The district is pursuing the accreditation to enable the district to train and certify teachers as dyslexia therapists in-house.

The district has submitted all of the necessary documentation to the International Multisensory Structured Language Education Council, an organization that accredits quality training courses for the preparation of language specialists. The next step is a site visit by the council.

FISD Dyslexia Coordinator Cheri Howell said there is no timeline as to when the district would receive approval. The district serves nearly 1,000 students in its dyslexia program.

“In the state of Texas there is a shortage of dyslexia therapy training centers, and with the growth we are experiencing in Frisco it’s difficult to find and to hire certified language therapists,” Howell said.

The closest center is at the Dyslexia Education Center at the Texas Scottish Rite Hospital for Children in downtown Dallas. Howell said if the district wants certified teachers it has to send teachers to the two-year training program in Dallas.

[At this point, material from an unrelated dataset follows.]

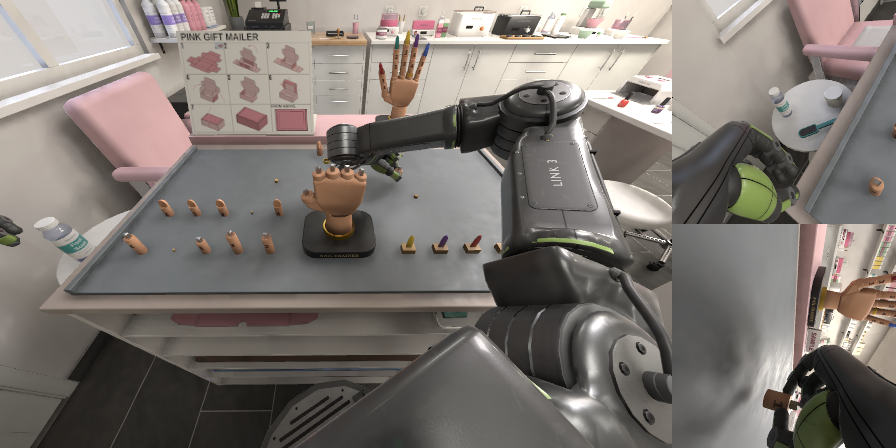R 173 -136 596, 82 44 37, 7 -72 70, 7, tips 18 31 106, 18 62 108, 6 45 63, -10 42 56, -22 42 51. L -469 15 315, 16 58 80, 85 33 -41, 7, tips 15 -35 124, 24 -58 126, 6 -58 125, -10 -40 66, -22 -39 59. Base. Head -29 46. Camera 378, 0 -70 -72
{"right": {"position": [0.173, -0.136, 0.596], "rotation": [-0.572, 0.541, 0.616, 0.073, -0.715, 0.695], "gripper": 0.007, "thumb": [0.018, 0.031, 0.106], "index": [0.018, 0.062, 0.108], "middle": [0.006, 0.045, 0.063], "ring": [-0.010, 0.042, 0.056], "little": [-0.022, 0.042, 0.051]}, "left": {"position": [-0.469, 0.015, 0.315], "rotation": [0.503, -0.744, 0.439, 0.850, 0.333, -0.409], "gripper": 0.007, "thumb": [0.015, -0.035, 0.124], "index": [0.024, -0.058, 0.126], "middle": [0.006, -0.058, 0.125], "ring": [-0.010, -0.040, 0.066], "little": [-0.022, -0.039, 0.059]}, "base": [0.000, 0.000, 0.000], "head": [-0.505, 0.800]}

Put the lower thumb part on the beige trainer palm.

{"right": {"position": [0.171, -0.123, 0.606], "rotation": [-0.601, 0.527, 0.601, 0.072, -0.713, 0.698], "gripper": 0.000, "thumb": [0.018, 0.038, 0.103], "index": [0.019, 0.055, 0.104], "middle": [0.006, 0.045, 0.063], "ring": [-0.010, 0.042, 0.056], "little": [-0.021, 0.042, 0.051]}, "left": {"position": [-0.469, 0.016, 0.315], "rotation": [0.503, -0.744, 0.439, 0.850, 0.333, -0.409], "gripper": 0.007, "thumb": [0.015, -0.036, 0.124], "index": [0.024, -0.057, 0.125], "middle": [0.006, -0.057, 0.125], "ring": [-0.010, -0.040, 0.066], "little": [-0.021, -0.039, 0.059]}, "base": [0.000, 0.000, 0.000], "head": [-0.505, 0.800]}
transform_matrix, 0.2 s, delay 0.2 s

“[Becoming a center] would really help us train in-house,” Howell said. “It would save the district in travel costs to the hospital, and I think it also provides a service because it builds up our capacity as a dyslexia department.”

TSRHC opened its campus in Frisco, known as Scottish Rite for Children, in October.

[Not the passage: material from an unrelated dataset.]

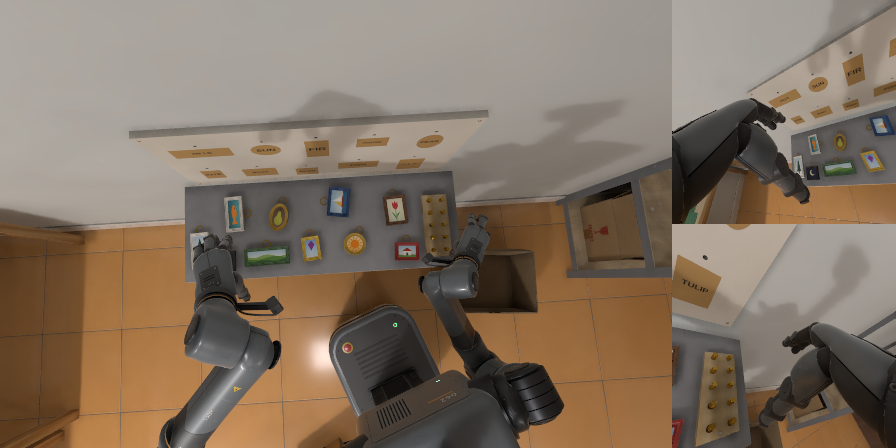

“We have built a lot of shell space for future growth, and we are evaluating services that could locate to Frisco,” Vice President Jeremy Howell said. “Dyslexia is one of those services, but at this time there are no plans.”

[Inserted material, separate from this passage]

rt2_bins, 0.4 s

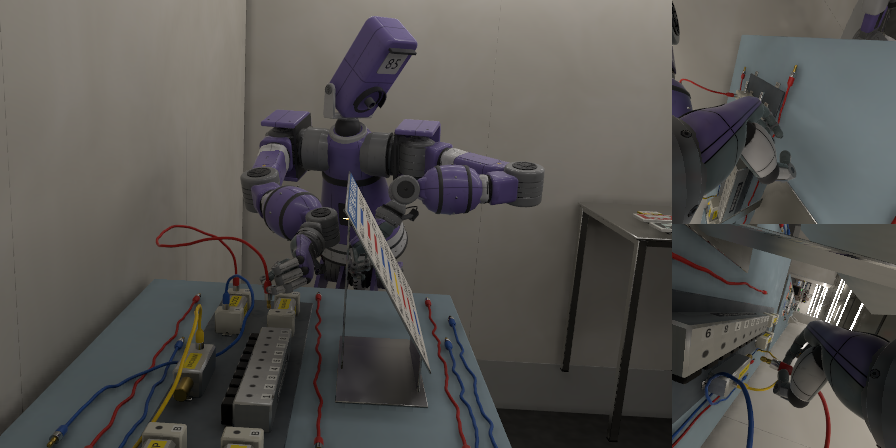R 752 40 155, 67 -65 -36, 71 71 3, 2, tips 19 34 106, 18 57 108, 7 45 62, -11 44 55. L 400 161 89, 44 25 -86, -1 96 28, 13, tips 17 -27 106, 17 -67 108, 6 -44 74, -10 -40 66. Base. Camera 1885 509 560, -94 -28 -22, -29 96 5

Apart from teachers becoming certified through TSRHC the district also uses the hospital’s program curriculum, known as Take Flight, Howell said.

The curriculum provides students learning techniques on how they can be academically successful with their dyslexia. The support students receive is individualized, intensive and multisensory.

“In order to teach in the program you have to be a certified language therapist, and by being [a training center] it helps us to make sure that we have the highest quality trained teachers that are able to deliver our program to our students,” Howell said. “It’ll allow us to continue to grow our program and hire new therapists as we grow.”